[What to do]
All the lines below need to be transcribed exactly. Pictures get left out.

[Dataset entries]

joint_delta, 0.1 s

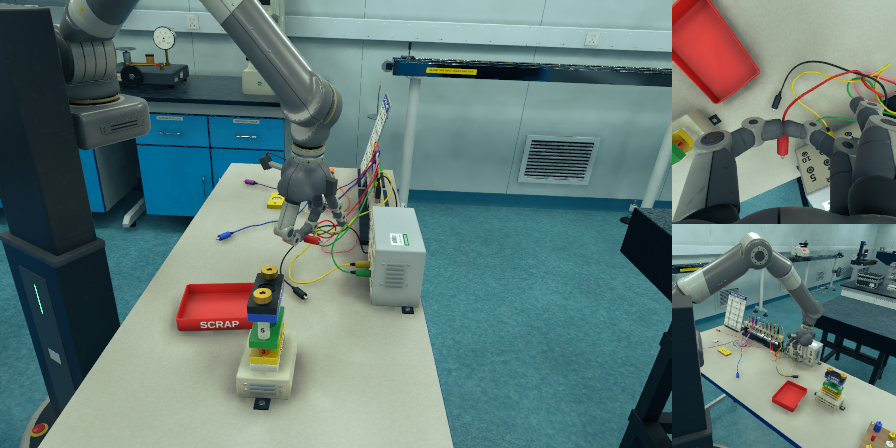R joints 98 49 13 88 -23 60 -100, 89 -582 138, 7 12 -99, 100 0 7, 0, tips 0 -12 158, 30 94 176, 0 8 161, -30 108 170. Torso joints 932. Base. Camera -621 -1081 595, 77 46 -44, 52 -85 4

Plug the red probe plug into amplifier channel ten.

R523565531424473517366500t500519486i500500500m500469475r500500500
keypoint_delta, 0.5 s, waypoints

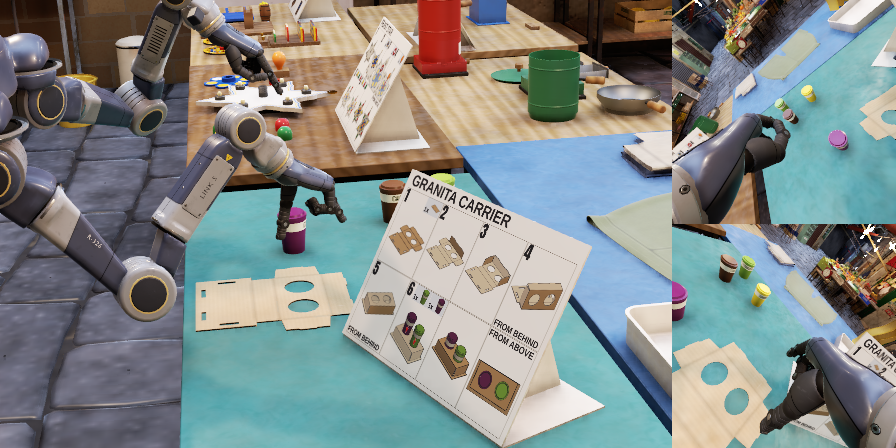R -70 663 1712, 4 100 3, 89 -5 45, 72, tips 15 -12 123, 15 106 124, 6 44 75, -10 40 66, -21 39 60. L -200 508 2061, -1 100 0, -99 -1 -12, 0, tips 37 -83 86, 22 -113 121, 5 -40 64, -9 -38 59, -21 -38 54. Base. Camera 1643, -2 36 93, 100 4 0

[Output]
joint_delta, 0.1 s

R joints 98 49 13 88 -23 60 -100, 89 -582 138, 7 12 -99, 100 0 7, 0, tips 0 -12 158, 30 94 176, 0 8 161, -30 108 170. Torso joints 932. Base. Camera -621 -1081 595, 77 46 -44, 52 -85 4

Plug the red probe plug into amplifier channel ten.

R523565531424473517366500t500519486i500500500m500469475r500500500
keypoint_delta, 0.5 s, waypoints

R -70 663 1712, 4 100 3, 89 -5 45, 72, tips 15 -12 123, 15 106 124, 6 44 75, -10 40 66, -21 39 60. L -200 508 2061, -1 100 0, -99 -1 -12, 0, tips 37 -83 86, 22 -113 121, 5 -40 64, -9 -38 59, -21 -38 54. Base. Camera 1643, -2 36 93, 100 4 0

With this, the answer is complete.